We are seeing this issue as well, and it's happening on a lot of our files.
I tried to work around it by setting the P4CHARSET=uft8 (not utf8-bom) but rbt post <changelist> returned 'CRITICAL: Path <changelist> does not match a valid Perforce path.' this issue:
https://groups.google.com/forum/#!topic/reviewboard/U3faiK2uOyg
https://stackoverflow.com/questions/28804908/failed-to-rbt-post-changenum-from-perforce-p4v

Is there a way to make rbtools not uses the -o option (or ignore the BOM) or do I have to wait for rbtools/reviewboard update?

david
#3 david

Perforce tries to be "smart" about BOMs, but it does a really poor job of that. We've found most of these issues can be solved by upgrading the version of p4python on the Review Board server. Can you try that and see if it helps?

  • -New
    +NeedInfo
#4 yaqian

David, upgrading p4python on the RB server did not work. The reason it’s not working is that rbtool and the RB server are calling ‘p4 print’ differently - rbtool (and post-review) is calling p4 print with the -o option - ‘p4 print -o outputfile //depot/file’, see code here https://github.com/reviewboard/rbtools/blob/master/rbtools/clients/perforce.py#L1317 (the print_file function will add the -o option); while the RB server is not – it calls ‘p4 print //depot/file’ directly, see its code here - https://github.com/reviewboard/reviewboard/blob/master/reviewboard/scmtools/perforce.py#L556 (the run_print function does not have the -o option)

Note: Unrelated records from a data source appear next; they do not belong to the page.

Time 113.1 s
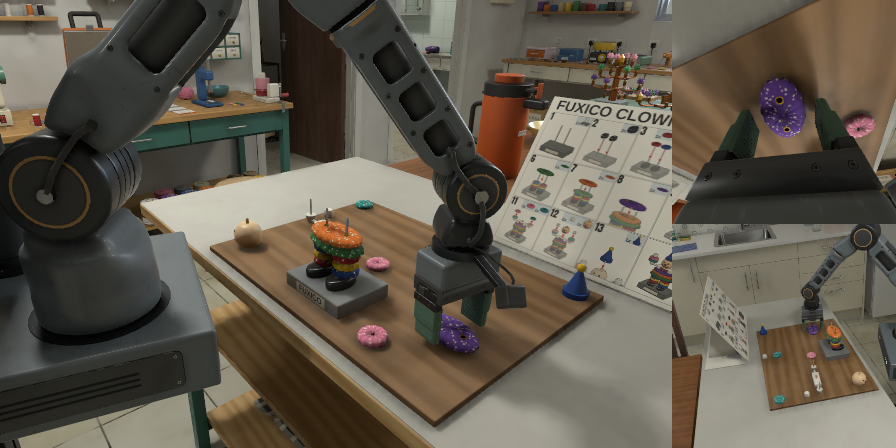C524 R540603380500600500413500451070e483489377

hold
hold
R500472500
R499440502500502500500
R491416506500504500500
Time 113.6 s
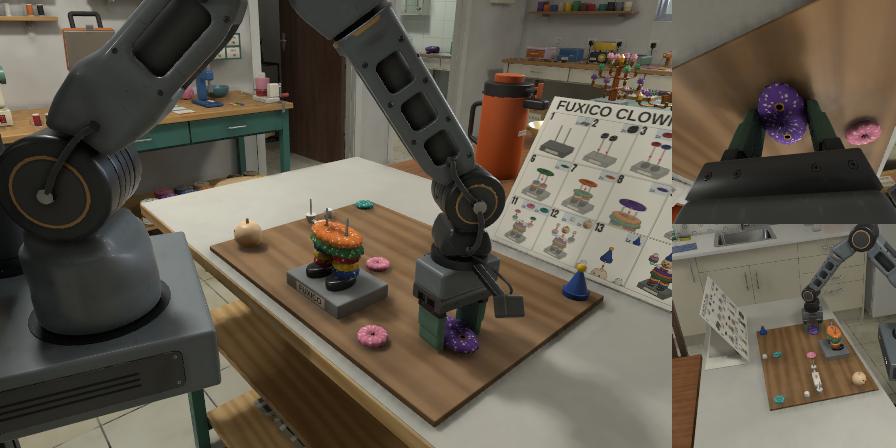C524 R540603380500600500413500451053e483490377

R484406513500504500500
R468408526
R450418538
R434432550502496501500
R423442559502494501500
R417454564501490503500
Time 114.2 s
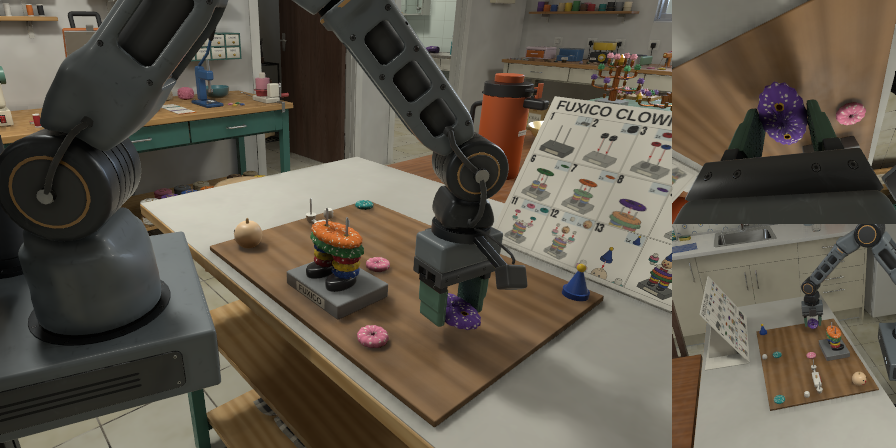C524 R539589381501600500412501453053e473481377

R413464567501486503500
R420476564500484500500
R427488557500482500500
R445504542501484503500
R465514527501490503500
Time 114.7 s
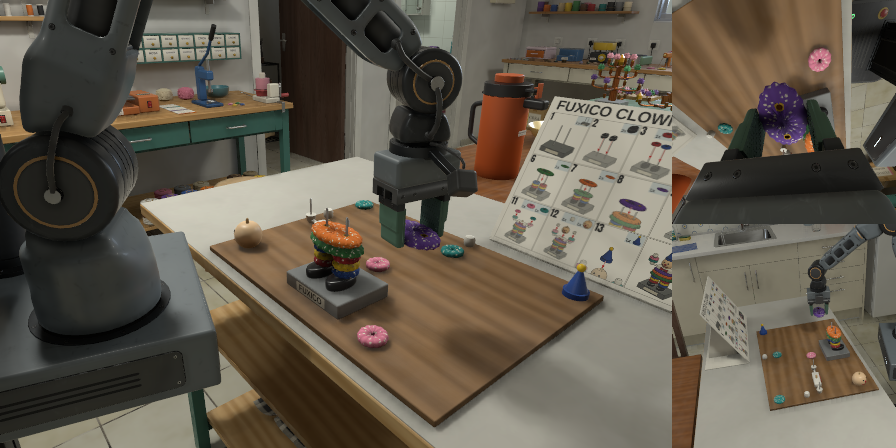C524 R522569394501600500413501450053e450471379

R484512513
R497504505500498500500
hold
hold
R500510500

According to the p4 print doc - https://www.perforce.com/perforce/doc.current/manuals/cmdref/#CmdRef/p4_print.html, the -o option redirects output to the specified output file on the local disk, preserving the same file type, attributes, and/or permission bits as the original file in the depot. With the -o option, the BOM characters are kept; without it, the BOM characters are removed.

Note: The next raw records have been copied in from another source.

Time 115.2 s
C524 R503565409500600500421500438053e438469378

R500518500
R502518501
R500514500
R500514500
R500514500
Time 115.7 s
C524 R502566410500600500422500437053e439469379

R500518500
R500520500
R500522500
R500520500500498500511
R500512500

So this is an issue related to the different print behavior in reviewboard/rbtool, triggered by the perforce 2015.2 utf8 feature. The fix is to make post-review and review-board call p4 print in the same way. I attached a fix in my last post, that resolved the issue for my team.

david
#5 david
  • -NeedInfo
    +PendingReview
  • +david
david
#6 david

Fixed in release-2.5.x (c84be1c). This will ship in 2.5.18 ad 3.0.2. Thanks!

  • -PendingReview
    +Fixed